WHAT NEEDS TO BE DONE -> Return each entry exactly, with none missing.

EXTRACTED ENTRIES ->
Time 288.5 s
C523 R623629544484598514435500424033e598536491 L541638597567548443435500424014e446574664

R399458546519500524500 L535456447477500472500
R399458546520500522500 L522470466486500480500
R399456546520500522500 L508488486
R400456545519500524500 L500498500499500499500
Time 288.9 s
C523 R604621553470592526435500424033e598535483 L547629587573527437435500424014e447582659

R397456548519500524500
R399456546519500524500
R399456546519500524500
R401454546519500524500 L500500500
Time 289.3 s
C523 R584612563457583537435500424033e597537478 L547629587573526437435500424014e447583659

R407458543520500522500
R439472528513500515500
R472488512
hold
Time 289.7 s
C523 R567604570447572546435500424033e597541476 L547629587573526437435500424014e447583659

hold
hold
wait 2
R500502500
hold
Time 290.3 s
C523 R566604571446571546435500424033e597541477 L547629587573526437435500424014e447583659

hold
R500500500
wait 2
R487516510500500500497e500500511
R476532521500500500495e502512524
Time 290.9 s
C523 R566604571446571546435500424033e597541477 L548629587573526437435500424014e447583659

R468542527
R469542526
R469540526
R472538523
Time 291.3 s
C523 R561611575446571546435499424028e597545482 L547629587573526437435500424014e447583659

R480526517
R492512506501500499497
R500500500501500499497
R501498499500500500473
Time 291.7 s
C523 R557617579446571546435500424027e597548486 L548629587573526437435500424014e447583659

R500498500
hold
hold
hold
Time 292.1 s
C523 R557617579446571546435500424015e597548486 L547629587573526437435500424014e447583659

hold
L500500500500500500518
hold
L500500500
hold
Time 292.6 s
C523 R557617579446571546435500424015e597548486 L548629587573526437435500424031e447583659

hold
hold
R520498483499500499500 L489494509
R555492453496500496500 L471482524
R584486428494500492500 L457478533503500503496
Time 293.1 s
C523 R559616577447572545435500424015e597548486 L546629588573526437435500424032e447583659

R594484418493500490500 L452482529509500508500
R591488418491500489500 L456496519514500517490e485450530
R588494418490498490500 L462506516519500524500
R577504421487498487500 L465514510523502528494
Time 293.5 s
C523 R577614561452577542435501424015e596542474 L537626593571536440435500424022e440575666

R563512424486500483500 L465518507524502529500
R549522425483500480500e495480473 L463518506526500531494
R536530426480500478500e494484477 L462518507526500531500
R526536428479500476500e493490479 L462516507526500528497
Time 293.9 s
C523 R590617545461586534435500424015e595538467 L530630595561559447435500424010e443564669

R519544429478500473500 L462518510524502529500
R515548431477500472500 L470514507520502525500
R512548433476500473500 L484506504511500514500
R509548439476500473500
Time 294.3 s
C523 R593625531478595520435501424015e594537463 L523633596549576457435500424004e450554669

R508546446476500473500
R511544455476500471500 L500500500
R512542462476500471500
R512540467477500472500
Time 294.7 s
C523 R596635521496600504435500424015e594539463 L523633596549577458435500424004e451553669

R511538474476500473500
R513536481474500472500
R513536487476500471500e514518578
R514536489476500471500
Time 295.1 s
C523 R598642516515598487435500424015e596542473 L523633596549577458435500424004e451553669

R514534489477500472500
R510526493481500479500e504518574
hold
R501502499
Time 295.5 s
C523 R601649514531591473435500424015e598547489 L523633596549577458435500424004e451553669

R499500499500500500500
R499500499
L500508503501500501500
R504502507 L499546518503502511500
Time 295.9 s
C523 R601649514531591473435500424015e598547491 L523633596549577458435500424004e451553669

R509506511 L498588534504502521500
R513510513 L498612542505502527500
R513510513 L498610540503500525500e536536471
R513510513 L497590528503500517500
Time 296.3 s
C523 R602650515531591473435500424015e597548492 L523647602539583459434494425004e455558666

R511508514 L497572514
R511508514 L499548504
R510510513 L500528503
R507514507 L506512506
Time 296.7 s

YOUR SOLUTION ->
Time 288.5 s
C523 R623629544484598514435500424033e598536491 L541638597567548443435500424014e446574664

R399458546519500524500 L535456447477500472500
R399458546520500522500 L522470466486500480500
R399456546520500522500 L508488486
R400456545519500524500 L500498500499500499500
Time 288.9 s
C523 R604621553470592526435500424033e598535483 L547629587573527437435500424014e447582659

R397456548519500524500
R399456546519500524500
R399456546519500524500
R401454546519500524500 L500500500
Time 289.3 s
C523 R584612563457583537435500424033e597537478 L547629587573526437435500424014e447583659

R407458543520500522500
R439472528513500515500
R472488512
hold
Time 289.7 s
C523 R567604570447572546435500424033e597541476 L547629587573526437435500424014e447583659

hold
hold
wait 2
R500502500
hold
Time 290.3 s
C523 R566604571446571546435500424033e597541477 L547629587573526437435500424014e447583659

hold
R500500500
wait 2
R487516510500500500497e500500511
R476532521500500500495e502512524
Time 290.9 s
C523 R566604571446571546435500424033e597541477 L548629587573526437435500424014e447583659

R468542527
R469542526
R469540526
R472538523
Time 291.3 s
C523 R561611575446571546435499424028e597545482 L547629587573526437435500424014e447583659

R480526517
R492512506501500499497
R500500500501500499497
R501498499500500500473
Time 291.7 s
C523 R557617579446571546435500424027e597548486 L548629587573526437435500424014e447583659

R500498500
hold
hold
hold
Time 292.1 s
C523 R557617579446571546435500424015e597548486 L547629587573526437435500424014e447583659

hold
L500500500500500500518
hold
L500500500
hold
Time 292.6 s
C523 R557617579446571546435500424015e597548486 L548629587573526437435500424031e447583659

hold
hold
R520498483499500499500 L489494509
R555492453496500496500 L471482524
R584486428494500492500 L457478533503500503496
Time 293.1 s
C523 R559616577447572545435500424015e597548486 L546629588573526437435500424032e447583659

R594484418493500490500 L452482529509500508500
R591488418491500489500 L456496519514500517490e485450530
R588494418490498490500 L462506516519500524500
R577504421487498487500 L465514510523502528494
Time 293.5 s
C523 R577614561452577542435501424015e596542474 L537626593571536440435500424022e440575666

R563512424486500483500 L465518507524502529500
R549522425483500480500e495480473 L463518506526500531494
R536530426480500478500e494484477 L462518507526500531500
R526536428479500476500e493490479 L462516507526500528497
Time 293.9 s
C523 R590617545461586534435500424015e595538467 L530630595561559447435500424010e443564669

R519544429478500473500 L462518510524502529500
R515548431477500472500 L470514507520502525500
R512548433476500473500 L484506504511500514500
R509548439476500473500
Time 294.3 s
C523 R593625531478595520435501424015e594537463 L523633596549576457435500424004e450554669

R508546446476500473500
R511544455476500471500 L500500500
R512542462476500471500
R512540467477500472500
Time 294.7 s
C523 R596635521496600504435500424015e594539463 L523633596549577458435500424004e451553669

R511538474476500473500
R513536481474500472500
R513536487476500471500e514518578
R514536489476500471500
Time 295.1 s
C523 R598642516515598487435500424015e596542473 L523633596549577458435500424004e451553669

R514534489477500472500
R510526493481500479500e504518574
hold
R501502499
Time 295.5 s
C523 R601649514531591473435500424015e598547489 L523633596549577458435500424004e451553669

R499500499500500500500
R499500499
L500508503501500501500
R504502507 L499546518503502511500
Time 295.9 s
C523 R601649514531591473435500424015e598547491 L523633596549577458435500424004e451553669

R509506511 L498588534504502521500
R513510513 L498612542505502527500
R513510513 L498610540503500525500e536536471
R513510513 L497590528503500517500
Time 296.3 s
C523 R602650515531591473435500424015e597548492 L523647602539583459434494425004e455558666

R511508514 L497572514
R511508514 L499548504
R510510513 L500528503
R507514507 L506512506
Time 296.7 s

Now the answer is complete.